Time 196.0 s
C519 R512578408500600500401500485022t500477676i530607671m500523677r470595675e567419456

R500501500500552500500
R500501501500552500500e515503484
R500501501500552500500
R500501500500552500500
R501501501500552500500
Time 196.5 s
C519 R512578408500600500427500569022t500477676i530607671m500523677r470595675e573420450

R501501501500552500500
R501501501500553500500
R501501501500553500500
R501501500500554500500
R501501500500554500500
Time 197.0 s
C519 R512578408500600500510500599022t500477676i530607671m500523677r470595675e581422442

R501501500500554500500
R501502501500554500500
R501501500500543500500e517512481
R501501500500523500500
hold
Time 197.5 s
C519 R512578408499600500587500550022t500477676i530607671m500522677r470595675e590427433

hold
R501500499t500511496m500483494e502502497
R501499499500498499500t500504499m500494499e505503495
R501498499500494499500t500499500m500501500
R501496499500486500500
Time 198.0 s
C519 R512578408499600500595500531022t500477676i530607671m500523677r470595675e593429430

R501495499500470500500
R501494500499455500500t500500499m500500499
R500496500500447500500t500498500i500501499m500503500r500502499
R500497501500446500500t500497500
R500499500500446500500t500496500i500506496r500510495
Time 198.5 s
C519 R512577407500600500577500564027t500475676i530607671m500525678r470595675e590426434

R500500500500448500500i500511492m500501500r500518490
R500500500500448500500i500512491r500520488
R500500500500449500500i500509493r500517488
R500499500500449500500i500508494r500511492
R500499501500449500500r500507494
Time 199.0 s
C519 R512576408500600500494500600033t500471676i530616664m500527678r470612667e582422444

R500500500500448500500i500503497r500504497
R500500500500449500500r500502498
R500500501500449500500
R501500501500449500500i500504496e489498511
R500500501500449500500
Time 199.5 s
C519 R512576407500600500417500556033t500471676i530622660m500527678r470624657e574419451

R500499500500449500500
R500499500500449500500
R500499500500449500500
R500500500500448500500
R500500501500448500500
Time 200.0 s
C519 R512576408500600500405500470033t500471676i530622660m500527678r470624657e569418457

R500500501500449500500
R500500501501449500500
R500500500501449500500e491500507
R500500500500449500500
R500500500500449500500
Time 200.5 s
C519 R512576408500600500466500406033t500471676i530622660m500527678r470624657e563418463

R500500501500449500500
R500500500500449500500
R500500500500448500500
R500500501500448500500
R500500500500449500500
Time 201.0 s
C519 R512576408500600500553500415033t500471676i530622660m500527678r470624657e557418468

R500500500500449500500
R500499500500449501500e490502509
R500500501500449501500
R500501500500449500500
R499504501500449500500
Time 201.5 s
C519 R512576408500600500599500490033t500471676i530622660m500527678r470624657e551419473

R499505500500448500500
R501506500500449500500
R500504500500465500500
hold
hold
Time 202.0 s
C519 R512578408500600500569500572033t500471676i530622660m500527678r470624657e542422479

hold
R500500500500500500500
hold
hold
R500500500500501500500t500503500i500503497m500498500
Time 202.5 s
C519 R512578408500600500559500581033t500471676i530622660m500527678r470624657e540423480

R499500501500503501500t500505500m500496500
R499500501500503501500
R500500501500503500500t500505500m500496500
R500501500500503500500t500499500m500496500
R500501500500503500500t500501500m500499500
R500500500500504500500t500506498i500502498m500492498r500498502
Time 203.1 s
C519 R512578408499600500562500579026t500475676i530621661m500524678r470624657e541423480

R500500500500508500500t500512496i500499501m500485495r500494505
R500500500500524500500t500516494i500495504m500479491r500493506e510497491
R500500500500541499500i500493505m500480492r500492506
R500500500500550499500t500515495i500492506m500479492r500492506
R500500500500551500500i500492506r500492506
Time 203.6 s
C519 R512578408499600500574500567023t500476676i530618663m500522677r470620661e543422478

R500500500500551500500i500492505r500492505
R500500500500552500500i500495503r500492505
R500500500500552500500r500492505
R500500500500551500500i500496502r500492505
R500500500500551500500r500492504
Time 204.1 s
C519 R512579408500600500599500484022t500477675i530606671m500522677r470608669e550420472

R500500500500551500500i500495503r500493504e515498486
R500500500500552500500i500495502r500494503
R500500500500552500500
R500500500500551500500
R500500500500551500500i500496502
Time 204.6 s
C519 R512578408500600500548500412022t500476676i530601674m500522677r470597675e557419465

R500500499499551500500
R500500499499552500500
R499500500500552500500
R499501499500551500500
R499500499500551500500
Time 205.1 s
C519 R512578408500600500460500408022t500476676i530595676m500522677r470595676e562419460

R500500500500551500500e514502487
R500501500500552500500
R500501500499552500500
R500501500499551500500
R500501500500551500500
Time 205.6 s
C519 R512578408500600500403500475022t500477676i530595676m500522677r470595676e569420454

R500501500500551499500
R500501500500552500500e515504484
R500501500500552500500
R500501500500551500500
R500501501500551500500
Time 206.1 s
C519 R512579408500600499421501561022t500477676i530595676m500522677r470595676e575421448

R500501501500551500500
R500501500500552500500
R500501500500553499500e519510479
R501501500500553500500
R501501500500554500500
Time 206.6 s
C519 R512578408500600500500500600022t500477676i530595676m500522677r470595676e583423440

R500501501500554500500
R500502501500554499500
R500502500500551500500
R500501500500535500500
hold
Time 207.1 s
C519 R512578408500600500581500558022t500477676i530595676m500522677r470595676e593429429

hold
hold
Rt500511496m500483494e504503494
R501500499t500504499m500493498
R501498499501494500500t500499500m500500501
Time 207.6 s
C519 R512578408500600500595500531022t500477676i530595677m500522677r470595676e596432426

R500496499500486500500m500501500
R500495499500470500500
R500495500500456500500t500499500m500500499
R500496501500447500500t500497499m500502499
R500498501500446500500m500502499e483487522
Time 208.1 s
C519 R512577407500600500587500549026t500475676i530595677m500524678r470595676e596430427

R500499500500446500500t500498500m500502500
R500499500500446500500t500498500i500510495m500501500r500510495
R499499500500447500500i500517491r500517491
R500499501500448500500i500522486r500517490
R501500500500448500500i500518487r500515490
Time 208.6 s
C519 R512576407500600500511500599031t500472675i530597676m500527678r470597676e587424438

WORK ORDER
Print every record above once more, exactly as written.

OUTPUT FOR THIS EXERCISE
Time 196.0 s
C519 R512578408500600500401500485022t500477676i530607671m500523677r470595675e567419456

R500501500500552500500
R500501501500552500500e515503484
R500501501500552500500
R500501500500552500500
R501501501500552500500
Time 196.5 s
C519 R512578408500600500427500569022t500477676i530607671m500523677r470595675e573420450

R501501501500552500500
R501501501500553500500
R501501501500553500500
R501501500500554500500
R501501500500554500500
Time 197.0 s
C519 R512578408500600500510500599022t500477676i530607671m500523677r470595675e581422442

R501501500500554500500
R501502501500554500500
R501501500500543500500e517512481
R501501500500523500500
hold
Time 197.5 s
C519 R512578408499600500587500550022t500477676i530607671m500522677r470595675e590427433

hold
R501500499t500511496m500483494e502502497
R501499499500498499500t500504499m500494499e505503495
R501498499500494499500t500499500m500501500
R501496499500486500500
Time 198.0 s
C519 R512578408499600500595500531022t500477676i530607671m500523677r470595675e593429430

R501495499500470500500
R501494500499455500500t500500499m500500499
R500496500500447500500t500498500i500501499m500503500r500502499
R500497501500446500500t500497500
R500499500500446500500t500496500i500506496r500510495
Time 198.5 s
C519 R512577407500600500577500564027t500475676i530607671m500525678r470595675e590426434

R500500500500448500500i500511492m500501500r500518490
R500500500500448500500i500512491r500520488
R500500500500449500500i500509493r500517488
R500499500500449500500i500508494r500511492
R500499501500449500500r500507494
Time 199.0 s
C519 R512576408500600500494500600033t500471676i530616664m500527678r470612667e582422444

R500500500500448500500i500503497r500504497
R500500500500449500500r500502498
R500500501500449500500
R501500501500449500500i500504496e489498511
R500500501500449500500
Time 199.5 s
C519 R512576407500600500417500556033t500471676i530622660m500527678r470624657e574419451

R500499500500449500500
R500499500500449500500
R500499500500449500500
R500500500500448500500
R500500501500448500500
Time 200.0 s
C519 R512576408500600500405500470033t500471676i530622660m500527678r470624657e569418457

R500500501500449500500
R500500501501449500500
R500500500501449500500e491500507
R500500500500449500500
R500500500500449500500
Time 200.5 s
C519 R512576408500600500466500406033t500471676i530622660m500527678r470624657e563418463

R500500501500449500500
R500500500500449500500
R500500500500448500500
R500500501500448500500
R500500500500449500500
Time 201.0 s
C519 R512576408500600500553500415033t500471676i530622660m500527678r470624657e557418468

R500500500500449500500
R500499500500449501500e490502509
R500500501500449501500
R500501500500449500500
R499504501500449500500
Time 201.5 s
C519 R512576408500600500599500490033t500471676i530622660m500527678r470624657e551419473

R499505500500448500500
R501506500500449500500
R500504500500465500500
hold
hold
Time 202.0 s
C519 R512578408500600500569500572033t500471676i530622660m500527678r470624657e542422479

hold
R500500500500500500500
hold
hold
R500500500500501500500t500503500i500503497m500498500
Time 202.5 s
C519 R512578408500600500559500581033t500471676i530622660m500527678r470624657e540423480

R499500501500503501500t500505500m500496500
R499500501500503501500
R500500501500503500500t500505500m500496500
R500501500500503500500t500499500m500496500
R500501500500503500500t500501500m500499500
R500500500500504500500t500506498i500502498m500492498r500498502
Time 203.1 s
C519 R512578408499600500562500579026t500475676i530621661m500524678r470624657e541423480

R500500500500508500500t500512496i500499501m500485495r500494505
R500500500500524500500t500516494i500495504m500479491r500493506e510497491
R500500500500541499500i500493505m500480492r500492506
R500500500500550499500t500515495i500492506m500479492r500492506
R500500500500551500500i500492506r500492506
Time 203.6 s
C519 R512578408499600500574500567023t500476676i530618663m500522677r470620661e543422478

R500500500500551500500i500492505r500492505
R500500500500552500500i500495503r500492505
R500500500500552500500r500492505
R500500500500551500500i500496502r500492505
R500500500500551500500r500492504
Time 204.1 s
C519 R512579408500600500599500484022t500477675i530606671m500522677r470608669e550420472

R500500500500551500500i500495503r500493504e515498486
R500500500500552500500i500495502r500494503
R500500500500552500500
R500500500500551500500
R500500500500551500500i500496502
Time 204.6 s
C519 R512578408500600500548500412022t500476676i530601674m500522677r470597675e557419465

R500500499499551500500
R500500499499552500500
R499500500500552500500
R499501499500551500500
R499500499500551500500
Time 205.1 s
C519 R512578408500600500460500408022t500476676i530595676m500522677r470595676e562419460

R500500500500551500500e514502487
R500501500500552500500
R500501500499552500500
R500501500499551500500
R500501500500551500500
Time 205.6 s
C519 R512578408500600500403500475022t500477676i530595676m500522677r470595676e569420454

R500501500500551499500
R500501500500552500500e515504484
R500501500500552500500
R500501500500551500500
R500501501500551500500
Time 206.1 s
C519 R512579408500600499421501561022t500477676i530595676m500522677r470595676e575421448

R500501501500551500500
R500501500500552500500
R500501500500553499500e519510479
R501501500500553500500
R501501500500554500500
Time 206.6 s
C519 R512578408500600500500500600022t500477676i530595676m500522677r470595676e583423440

R500501501500554500500
R500502501500554499500
R500502500500551500500
R500501500500535500500
hold
Time 207.1 s
C519 R512578408500600500581500558022t500477676i530595676m500522677r470595676e593429429

hold
hold
Rt500511496m500483494e504503494
R501500499t500504499m500493498
R501498499501494500500t500499500m500500501
Time 207.6 s
C519 R512578408500600500595500531022t500477676i530595677m500522677r470595676e596432426

R500496499500486500500m500501500
R500495499500470500500
R500495500500456500500t500499500m500500499
R500496501500447500500t500497499m500502499
R500498501500446500500m500502499e483487522
Time 208.1 s
C519 R512577407500600500587500549026t500475676i530595677m500524678r470595676e596430427

R500499500500446500500t500498500m500502500
R500499500500446500500t500498500i500510495m500501500r500510495
R499499500500447500500i500517491r500517491
R500499501500448500500i500522486r500517490
R501500500500448500500i500518487r500515490
Time 208.6 s
C519 R512576407500600500511500599031t500472675i530597676m500527678r470597676e587424438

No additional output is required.